The Krakowiak or Cracovienne is a fast, syncopated Polish folk dance in duple time from the region of Kraków and Lesser Poland. The folk outfit worn for the dance has become the national costume of Poland, most notably, the rogatywka peaked hat with peacock feathers.

It became a popular ballroom dance in Vienna and Paris ("Cracovienne") where, with the polonaise and the mazurka, it signalled a Romantic sensibility of sympathy towards a picturesque, distant and oppressed nation. In Russia a krakowiak was featured in Mikhail Glinka's A Life for the Tsar (1836) and, ever since, became an identifiable symbol of Poles and Polish culture in the Russian Empire, especially due to the rogatywka hat.

The first printed Krakowiak appeared in Franciszek Mirecki's album for the piano, "Krakowiaks Offered to the Women of Poland" (Warsaw, 1816).
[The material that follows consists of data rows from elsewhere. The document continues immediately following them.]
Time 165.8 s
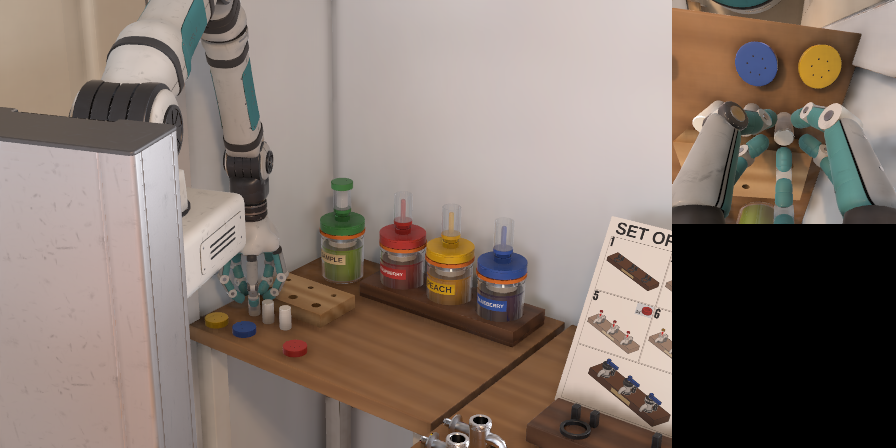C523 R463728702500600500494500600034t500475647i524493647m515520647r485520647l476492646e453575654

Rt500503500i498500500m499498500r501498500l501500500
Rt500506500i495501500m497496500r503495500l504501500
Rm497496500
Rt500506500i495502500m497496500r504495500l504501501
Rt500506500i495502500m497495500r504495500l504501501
Frédéric Chopin produced a bravura concert krakowiak in his Grand Rondeau de Concert, Rondo à la Krakowiak in F major for piano and orchestra. The last movement of his first piano concerto also draws heavily on the dance.
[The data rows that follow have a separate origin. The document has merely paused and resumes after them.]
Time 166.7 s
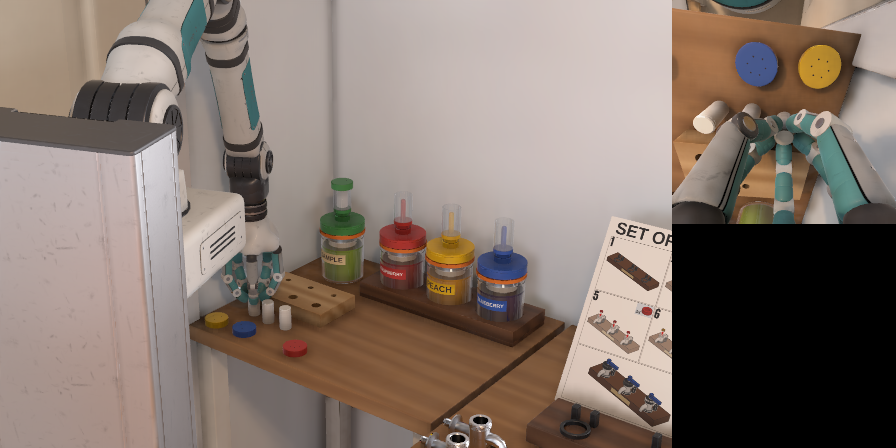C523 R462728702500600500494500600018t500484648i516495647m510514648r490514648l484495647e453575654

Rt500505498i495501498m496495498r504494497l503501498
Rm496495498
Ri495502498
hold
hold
The polka is originally a Bohemian dance and genre of dance music which originated in the middle of the 19th century in Bohemia, now part of the Czech Republic. The polka remains a popular folk music genre in the Czech Republic, Germany, Austria, Switzerland, Slovenia, and Finland, and to a lesser extent in Latvia, Lithuania, the Netherlands, Slovakia, Hungary, Italy, Romania, Croatia, Belarus, Ukraine and Russia.